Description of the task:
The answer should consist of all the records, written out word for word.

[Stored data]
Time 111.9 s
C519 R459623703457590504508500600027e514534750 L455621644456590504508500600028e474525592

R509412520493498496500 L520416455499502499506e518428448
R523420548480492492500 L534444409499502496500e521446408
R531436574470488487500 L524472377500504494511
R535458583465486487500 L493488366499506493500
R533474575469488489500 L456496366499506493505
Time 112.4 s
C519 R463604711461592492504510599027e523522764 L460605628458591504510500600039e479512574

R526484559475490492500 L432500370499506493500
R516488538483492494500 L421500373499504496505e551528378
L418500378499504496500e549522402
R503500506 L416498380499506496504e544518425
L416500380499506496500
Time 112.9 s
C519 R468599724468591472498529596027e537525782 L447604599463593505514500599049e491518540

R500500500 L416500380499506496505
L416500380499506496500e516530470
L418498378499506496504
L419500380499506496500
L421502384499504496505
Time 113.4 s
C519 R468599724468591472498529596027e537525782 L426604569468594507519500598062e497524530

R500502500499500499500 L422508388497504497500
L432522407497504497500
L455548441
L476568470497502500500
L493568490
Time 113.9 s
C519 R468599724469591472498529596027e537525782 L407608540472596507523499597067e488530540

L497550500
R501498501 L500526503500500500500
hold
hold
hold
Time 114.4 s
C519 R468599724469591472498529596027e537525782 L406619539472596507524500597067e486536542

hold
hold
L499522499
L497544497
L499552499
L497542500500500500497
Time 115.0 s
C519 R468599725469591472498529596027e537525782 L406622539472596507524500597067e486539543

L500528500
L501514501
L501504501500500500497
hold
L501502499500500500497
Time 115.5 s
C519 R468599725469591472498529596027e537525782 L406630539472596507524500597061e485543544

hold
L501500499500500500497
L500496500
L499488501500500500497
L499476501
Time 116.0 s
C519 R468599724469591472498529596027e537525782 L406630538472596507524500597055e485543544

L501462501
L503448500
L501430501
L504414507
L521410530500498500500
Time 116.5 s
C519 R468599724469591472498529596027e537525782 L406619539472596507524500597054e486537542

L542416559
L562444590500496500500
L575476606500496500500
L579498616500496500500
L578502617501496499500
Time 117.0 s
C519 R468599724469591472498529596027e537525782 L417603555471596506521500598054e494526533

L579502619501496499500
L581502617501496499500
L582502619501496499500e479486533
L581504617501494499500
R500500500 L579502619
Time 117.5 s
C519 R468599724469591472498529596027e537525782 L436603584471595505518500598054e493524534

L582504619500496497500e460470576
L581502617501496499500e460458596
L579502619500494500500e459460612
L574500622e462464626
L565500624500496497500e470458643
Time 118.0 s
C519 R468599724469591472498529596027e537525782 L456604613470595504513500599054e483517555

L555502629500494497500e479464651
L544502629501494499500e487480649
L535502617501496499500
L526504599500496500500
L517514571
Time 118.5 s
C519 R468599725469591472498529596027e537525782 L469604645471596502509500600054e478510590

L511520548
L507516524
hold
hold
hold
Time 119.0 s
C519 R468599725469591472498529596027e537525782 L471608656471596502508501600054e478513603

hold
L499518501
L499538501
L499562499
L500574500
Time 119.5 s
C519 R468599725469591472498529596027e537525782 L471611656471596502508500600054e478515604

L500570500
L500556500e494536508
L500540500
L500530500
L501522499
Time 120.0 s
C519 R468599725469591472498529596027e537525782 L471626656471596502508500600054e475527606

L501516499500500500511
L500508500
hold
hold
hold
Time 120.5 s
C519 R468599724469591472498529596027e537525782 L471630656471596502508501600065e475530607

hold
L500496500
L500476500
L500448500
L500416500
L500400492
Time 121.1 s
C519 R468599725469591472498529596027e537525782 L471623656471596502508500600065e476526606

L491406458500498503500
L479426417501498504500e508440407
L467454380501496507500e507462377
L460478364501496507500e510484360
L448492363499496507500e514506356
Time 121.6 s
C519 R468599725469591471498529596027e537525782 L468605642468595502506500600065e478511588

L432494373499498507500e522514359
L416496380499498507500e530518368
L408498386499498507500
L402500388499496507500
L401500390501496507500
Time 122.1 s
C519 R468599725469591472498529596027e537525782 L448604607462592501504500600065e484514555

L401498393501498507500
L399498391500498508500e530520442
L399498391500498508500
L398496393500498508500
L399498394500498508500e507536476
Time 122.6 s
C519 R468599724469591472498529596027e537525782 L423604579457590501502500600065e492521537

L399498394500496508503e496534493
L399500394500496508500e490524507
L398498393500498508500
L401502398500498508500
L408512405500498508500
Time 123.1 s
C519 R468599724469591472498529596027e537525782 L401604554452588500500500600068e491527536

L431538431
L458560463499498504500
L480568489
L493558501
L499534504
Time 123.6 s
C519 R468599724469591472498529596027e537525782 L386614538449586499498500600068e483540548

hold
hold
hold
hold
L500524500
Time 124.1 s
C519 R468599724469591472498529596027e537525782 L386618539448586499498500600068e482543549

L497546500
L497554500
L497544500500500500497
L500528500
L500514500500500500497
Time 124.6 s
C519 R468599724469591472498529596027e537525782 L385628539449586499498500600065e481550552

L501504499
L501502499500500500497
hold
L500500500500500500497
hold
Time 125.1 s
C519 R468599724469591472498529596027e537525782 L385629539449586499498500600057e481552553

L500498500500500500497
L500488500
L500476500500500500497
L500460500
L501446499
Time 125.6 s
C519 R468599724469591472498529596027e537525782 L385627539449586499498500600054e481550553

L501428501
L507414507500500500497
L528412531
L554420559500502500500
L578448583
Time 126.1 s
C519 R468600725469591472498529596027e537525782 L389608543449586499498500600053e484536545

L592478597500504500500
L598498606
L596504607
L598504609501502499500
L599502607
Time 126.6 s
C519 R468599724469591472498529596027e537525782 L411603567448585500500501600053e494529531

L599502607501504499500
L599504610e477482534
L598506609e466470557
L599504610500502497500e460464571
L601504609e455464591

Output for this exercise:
Time 111.9 s
C519 R459623703457590504508500600027e514534750 L455621644456590504508500600028e474525592

R509412520493498496500 L520416455499502499506e518428448
R523420548480492492500 L534444409499502496500e521446408
R531436574470488487500 L524472377500504494511
R535458583465486487500 L493488366499506493500
R533474575469488489500 L456496366499506493505
Time 112.4 s
C519 R463604711461592492504510599027e523522764 L460605628458591504510500600039e479512574

R526484559475490492500 L432500370499506493500
R516488538483492494500 L421500373499504496505e551528378
L418500378499504496500e549522402
R503500506 L416498380499506496504e544518425
L416500380499506496500
Time 112.9 s
C519 R468599724468591472498529596027e537525782 L447604599463593505514500599049e491518540

R500500500 L416500380499506496505
L416500380499506496500e516530470
L418498378499506496504
L419500380499506496500
L421502384499504496505
Time 113.4 s
C519 R468599724468591472498529596027e537525782 L426604569468594507519500598062e497524530

R500502500499500499500 L422508388497504497500
L432522407497504497500
L455548441
L476568470497502500500
L493568490
Time 113.9 s
C519 R468599724469591472498529596027e537525782 L407608540472596507523499597067e488530540

L497550500
R501498501 L500526503500500500500
hold
hold
hold
Time 114.4 s
C519 R468599724469591472498529596027e537525782 L406619539472596507524500597067e486536542

hold
hold
L499522499
L497544497
L499552499
L497542500500500500497
Time 115.0 s
C519 R468599725469591472498529596027e537525782 L406622539472596507524500597067e486539543

L500528500
L501514501
L501504501500500500497
hold
L501502499500500500497
Time 115.5 s
C519 R468599725469591472498529596027e537525782 L406630539472596507524500597061e485543544

hold
L501500499500500500497
L500496500
L499488501500500500497
L499476501
Time 116.0 s
C519 R468599724469591472498529596027e537525782 L406630538472596507524500597055e485543544

L501462501
L503448500
L501430501
L504414507
L521410530500498500500
Time 116.5 s
C519 R468599724469591472498529596027e537525782 L406619539472596507524500597054e486537542

L542416559
L562444590500496500500
L575476606500496500500
L579498616500496500500
L578502617501496499500
Time 117.0 s
C519 R468599724469591472498529596027e537525782 L417603555471596506521500598054e494526533

L579502619501496499500
L581502617501496499500
L582502619501496499500e479486533
L581504617501494499500
R500500500 L579502619
Time 117.5 s
C519 R468599724469591472498529596027e537525782 L436603584471595505518500598054e493524534

L582504619500496497500e460470576
L581502617501496499500e460458596
L579502619500494500500e459460612
L574500622e462464626
L565500624500496497500e470458643
Time 118.0 s
C519 R468599724469591472498529596027e537525782 L456604613470595504513500599054e483517555

L555502629500494497500e479464651
L544502629501494499500e487480649
L535502617501496499500
L526504599500496500500
L517514571
Time 118.5 s
C519 R468599725469591472498529596027e537525782 L469604645471596502509500600054e478510590

L511520548
L507516524
hold
hold
hold
Time 119.0 s
C519 R468599725469591472498529596027e537525782 L471608656471596502508501600054e478513603

hold
L499518501
L499538501
L499562499
L500574500
Time 119.5 s
C519 R468599725469591472498529596027e537525782 L471611656471596502508500600054e478515604

L500570500
L500556500e494536508
L500540500
L500530500
L501522499
Time 120.0 s
C519 R468599725469591472498529596027e537525782 L471626656471596502508500600054e475527606

L501516499500500500511
L500508500
hold
hold
hold
Time 120.5 s
C519 R468599724469591472498529596027e537525782 L471630656471596502508501600065e475530607

hold
L500496500
L500476500
L500448500
L500416500
L500400492
Time 121.1 s
C519 R468599725469591472498529596027e537525782 L471623656471596502508500600065e476526606

L491406458500498503500
L479426417501498504500e508440407
L467454380501496507500e507462377
L460478364501496507500e510484360
L448492363499496507500e514506356
Time 121.6 s
C519 R468599725469591471498529596027e537525782 L468605642468595502506500600065e478511588

L432494373499498507500e522514359
L416496380499498507500e530518368
L408498386499498507500
L402500388499496507500
L401500390501496507500
Time 122.1 s
C519 R468599725469591472498529596027e537525782 L448604607462592501504500600065e484514555

L401498393501498507500
L399498391500498508500e530520442
L399498391500498508500
L398496393500498508500
L399498394500498508500e507536476
Time 122.6 s
C519 R468599724469591472498529596027e537525782 L423604579457590501502500600065e492521537

L399498394500496508503e496534493
L399500394500496508500e490524507
L398498393500498508500
L401502398500498508500
L408512405500498508500
Time 123.1 s
C519 R468599724469591472498529596027e537525782 L401604554452588500500500600068e491527536

L431538431
L458560463499498504500
L480568489
L493558501
L499534504
Time 123.6 s
C519 R468599724469591472498529596027e537525782 L386614538449586499498500600068e483540548

hold
hold
hold
hold
L500524500
Time 124.1 s
C519 R468599724469591472498529596027e537525782 L386618539448586499498500600068e482543549

L497546500
L497554500
L497544500500500500497
L500528500
L500514500500500500497
Time 124.6 s
C519 R468599724469591472498529596027e537525782 L385628539449586499498500600065e481550552

L501504499
L501502499500500500497
hold
L500500500500500500497
hold
Time 125.1 s
C519 R468599724469591472498529596027e537525782 L385629539449586499498500600057e481552553

L500498500500500500497
L500488500
L500476500500500500497
L500460500
L501446499
Time 125.6 s
C519 R468599724469591472498529596027e537525782 L385627539449586499498500600054e481550553

L501428501
L507414507500500500497
L528412531
L554420559500502500500
L578448583
Time 126.1 s
C519 R468600725469591472498529596027e537525782 L389608543449586499498500600053e484536545

L592478597500504500500
L598498606
L596504607
L598504609501502499500
L599502607
Time 126.6 s
C519 R468599724469591472498529596027e537525782 L411603567448585500500501600053e494529531

L599502607501504499500
L599504610e477482534
L598506609e466470557
L599504610500502497500e460464571
L601504609e455464591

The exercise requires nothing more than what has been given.